戦国中山王圓鼎を習う(69)「親率参軍」

《於虖、攸(悠)哉天其又(有)刑、于在厥邦。氏(是)以寡人、(委)賃(任)之邦、而去之游、亡遽惕之(慮)。昔者(吾)先祖(桓)王、邵考成王、身勤社稷、行四方、以□(憂)勞邦家。含(今) (吾)老賙(貯)、親䢦(率)參軍之衆、以征不宜(義)之邦、奮桴振鐸、闢啓封彊、方數百里、剌(列)城數十、克敵大邦。寡人庸其悳(徳)、嘉其力。氏以賜之厥命。》

《於虖(ああ)、悠なる哉。天其れ刑すること有り、厥(そ)の邦に在り。是れ以て寡人、之の邦を委任して、去りて之(ゆ)き游ぶも、遽惕(きょてき)の慮亡し。昔者(むかし)、吾が先祖桓王、邵考成王、身づから社稷に勤め、四方を行(めぐ)り、以て邦家に憂勞せり。
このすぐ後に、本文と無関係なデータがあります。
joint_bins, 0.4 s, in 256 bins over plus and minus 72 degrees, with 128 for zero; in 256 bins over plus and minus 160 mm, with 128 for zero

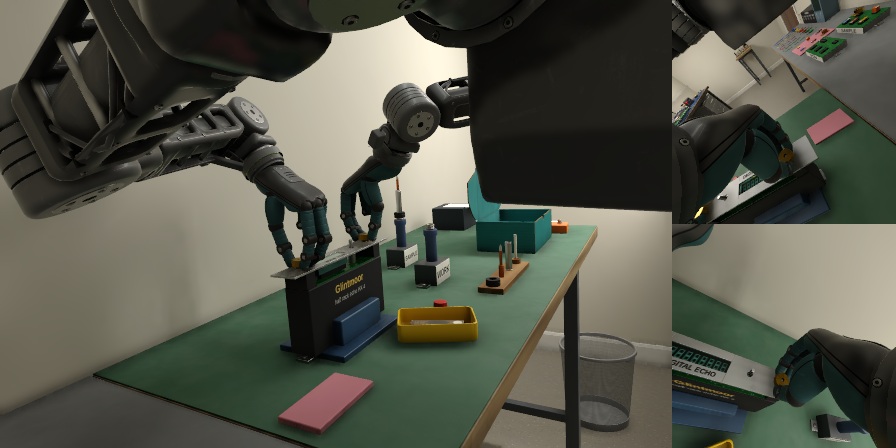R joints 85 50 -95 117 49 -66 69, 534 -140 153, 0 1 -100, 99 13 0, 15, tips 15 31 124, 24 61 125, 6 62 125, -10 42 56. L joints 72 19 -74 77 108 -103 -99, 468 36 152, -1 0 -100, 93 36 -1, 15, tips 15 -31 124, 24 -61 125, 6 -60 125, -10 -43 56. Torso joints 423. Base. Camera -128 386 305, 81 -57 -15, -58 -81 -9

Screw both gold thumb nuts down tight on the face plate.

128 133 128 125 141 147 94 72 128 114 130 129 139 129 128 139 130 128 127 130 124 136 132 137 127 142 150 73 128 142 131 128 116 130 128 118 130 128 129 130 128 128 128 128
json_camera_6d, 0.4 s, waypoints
今、吾が老貯、親しく参軍の衆を率ゐて、以て不宜(義)の邦を征し、桴を振ひ、鐸を振ひ、邦彊を闢啓すること、方數百里、列城數十、克(よ)く大邦に敵(あた)れり。寡人、其の徳を庸(功)とし、其の力を嘉(よみ)す。是れ以て之(これ)に厥(そ)の命を賜ふ。》

 

 」(親):[字通」には、「辛(しん)+木+見。神事に用いる木をえらぶために辛(針)をうち、切り出した木を新という。その木で新しく神位を作り、拝することを親という。〔説文〕八下に「至るなり」とし、また宀(べん)部の寴字条七下にも「至るなり」とあって同訓。寴は新しい位牌を廟中に拝する形で、金文には親を寴に作ることがある。父母の意に用いるのは、新しい位牌が父母であることが多いからであろう。その限定的な用義である。すべて廟中に新しい位牌を拝するのは、親しい関係の者であるから、親愛の意となり、また自らする意に用いる。」とあります。「親」として用いる中山国の篆書には他に「宀」と「新」からなる字もあります。

」(率):2回目です。水にさらした糸束を絞っている形「率」(固定する横木は省略)に「辶」が加えられていて、「ひきいる」意となります。前回の例よりも行人偏の下部を長く表現しています。

「參」:西周金文は、巫女の頭部にある3本の簪が明らかな字形です。[字通]によれば「厽(るい)+㐱(しん)。厽は三本の簪(かんざし)の玉の光るところ。㐱は人の側身形に彡(さん)を加えて、人の鬒髪(しんぱつ、黒髪のこと)の長いさま。」とありますが、「㐱」は側身形にした身体から放たれる光彩を表現したものと思われます。楚簡には側身形の左右に4点を対称に、周囲へ光彩を放つように配しています。中山篆はその4点を2つの渦紋に替えた表現です。

「軍」:「勹」(ほう)と「車」からなる字です。白川静は金文では「勹」を軍旗のなびく様としています。それに従えば、上部の短い2本の横画は「中」にもみられるような吹き流しではないかとも想像できます。ただ、一方で金文には「勤」など耜(すき)をあらわす「力」と近似したものがあり、この中山国の篆書はそれに類する系統であり、あるいは武具の一種ではと思わせる姿をしています。